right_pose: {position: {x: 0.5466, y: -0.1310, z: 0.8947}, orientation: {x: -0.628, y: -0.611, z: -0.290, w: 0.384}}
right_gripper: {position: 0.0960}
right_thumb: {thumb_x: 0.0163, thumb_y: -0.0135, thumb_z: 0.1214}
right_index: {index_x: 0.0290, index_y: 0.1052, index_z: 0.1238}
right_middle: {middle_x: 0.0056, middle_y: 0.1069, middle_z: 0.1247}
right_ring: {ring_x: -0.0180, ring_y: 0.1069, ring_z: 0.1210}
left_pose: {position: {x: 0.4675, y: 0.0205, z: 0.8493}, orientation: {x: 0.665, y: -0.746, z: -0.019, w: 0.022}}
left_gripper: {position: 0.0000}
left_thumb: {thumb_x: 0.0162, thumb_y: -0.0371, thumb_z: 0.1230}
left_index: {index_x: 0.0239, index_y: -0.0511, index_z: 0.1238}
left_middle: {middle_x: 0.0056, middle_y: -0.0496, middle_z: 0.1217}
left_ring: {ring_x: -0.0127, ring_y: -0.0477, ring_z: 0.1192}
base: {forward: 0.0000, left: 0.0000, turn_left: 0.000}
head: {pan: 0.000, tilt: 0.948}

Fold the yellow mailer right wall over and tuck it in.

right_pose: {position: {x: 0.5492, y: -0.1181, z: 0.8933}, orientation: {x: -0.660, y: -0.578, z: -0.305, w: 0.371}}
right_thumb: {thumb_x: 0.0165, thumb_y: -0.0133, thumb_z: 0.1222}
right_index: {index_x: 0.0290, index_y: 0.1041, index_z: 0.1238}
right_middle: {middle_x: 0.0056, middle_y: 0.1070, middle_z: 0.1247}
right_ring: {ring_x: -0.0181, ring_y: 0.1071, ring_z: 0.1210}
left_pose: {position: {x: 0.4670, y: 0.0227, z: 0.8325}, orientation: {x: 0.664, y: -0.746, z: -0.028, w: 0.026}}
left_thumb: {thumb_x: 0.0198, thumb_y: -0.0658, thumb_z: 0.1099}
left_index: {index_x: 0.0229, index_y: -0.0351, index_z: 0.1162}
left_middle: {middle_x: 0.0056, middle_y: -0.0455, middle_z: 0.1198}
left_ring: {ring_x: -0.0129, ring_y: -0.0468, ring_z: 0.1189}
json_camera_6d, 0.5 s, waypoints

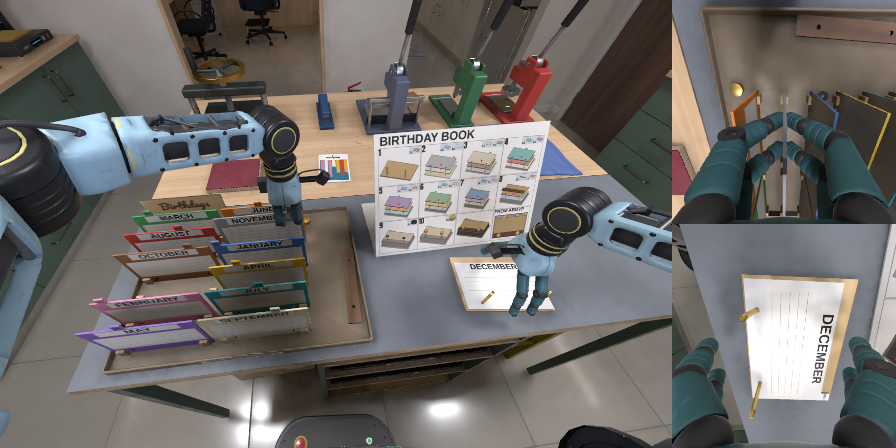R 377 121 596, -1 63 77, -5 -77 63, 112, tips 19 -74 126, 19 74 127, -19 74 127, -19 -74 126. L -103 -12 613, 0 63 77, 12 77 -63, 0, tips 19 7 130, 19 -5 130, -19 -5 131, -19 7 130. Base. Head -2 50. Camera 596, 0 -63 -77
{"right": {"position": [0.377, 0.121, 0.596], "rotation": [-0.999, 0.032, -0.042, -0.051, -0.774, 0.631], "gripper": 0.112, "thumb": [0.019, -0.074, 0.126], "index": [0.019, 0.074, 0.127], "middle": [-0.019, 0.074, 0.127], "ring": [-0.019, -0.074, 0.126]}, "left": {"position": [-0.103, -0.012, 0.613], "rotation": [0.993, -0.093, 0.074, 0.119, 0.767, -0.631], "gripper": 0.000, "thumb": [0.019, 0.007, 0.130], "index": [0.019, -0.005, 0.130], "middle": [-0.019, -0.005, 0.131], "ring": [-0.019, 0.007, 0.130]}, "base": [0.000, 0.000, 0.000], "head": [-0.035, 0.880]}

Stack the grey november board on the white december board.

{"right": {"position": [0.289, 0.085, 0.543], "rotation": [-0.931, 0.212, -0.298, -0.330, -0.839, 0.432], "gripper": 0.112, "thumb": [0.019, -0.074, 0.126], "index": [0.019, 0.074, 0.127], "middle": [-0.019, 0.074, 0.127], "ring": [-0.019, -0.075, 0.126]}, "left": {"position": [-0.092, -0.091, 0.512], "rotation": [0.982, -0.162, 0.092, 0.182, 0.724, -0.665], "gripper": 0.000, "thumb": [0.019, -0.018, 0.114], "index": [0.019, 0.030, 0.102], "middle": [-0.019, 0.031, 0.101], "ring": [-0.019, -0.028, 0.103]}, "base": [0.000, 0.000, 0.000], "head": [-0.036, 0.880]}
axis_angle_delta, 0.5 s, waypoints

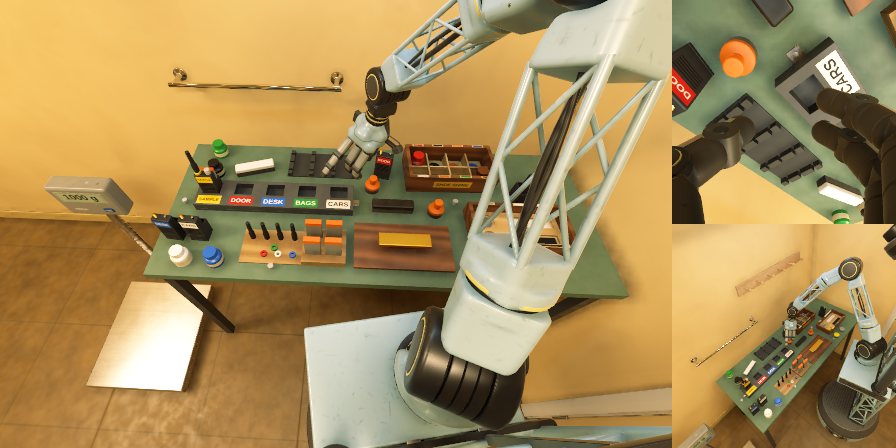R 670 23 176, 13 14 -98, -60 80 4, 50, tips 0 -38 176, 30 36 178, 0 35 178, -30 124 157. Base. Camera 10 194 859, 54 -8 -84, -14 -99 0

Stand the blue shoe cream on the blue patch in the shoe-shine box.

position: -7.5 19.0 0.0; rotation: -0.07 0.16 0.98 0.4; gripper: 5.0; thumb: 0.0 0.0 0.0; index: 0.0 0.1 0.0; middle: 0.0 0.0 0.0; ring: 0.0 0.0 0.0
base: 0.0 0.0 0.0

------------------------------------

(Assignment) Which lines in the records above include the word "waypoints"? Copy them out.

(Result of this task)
json_camera_6d, 0.5 s, waypoints
axis_angle_delta, 0.5 s, waypoints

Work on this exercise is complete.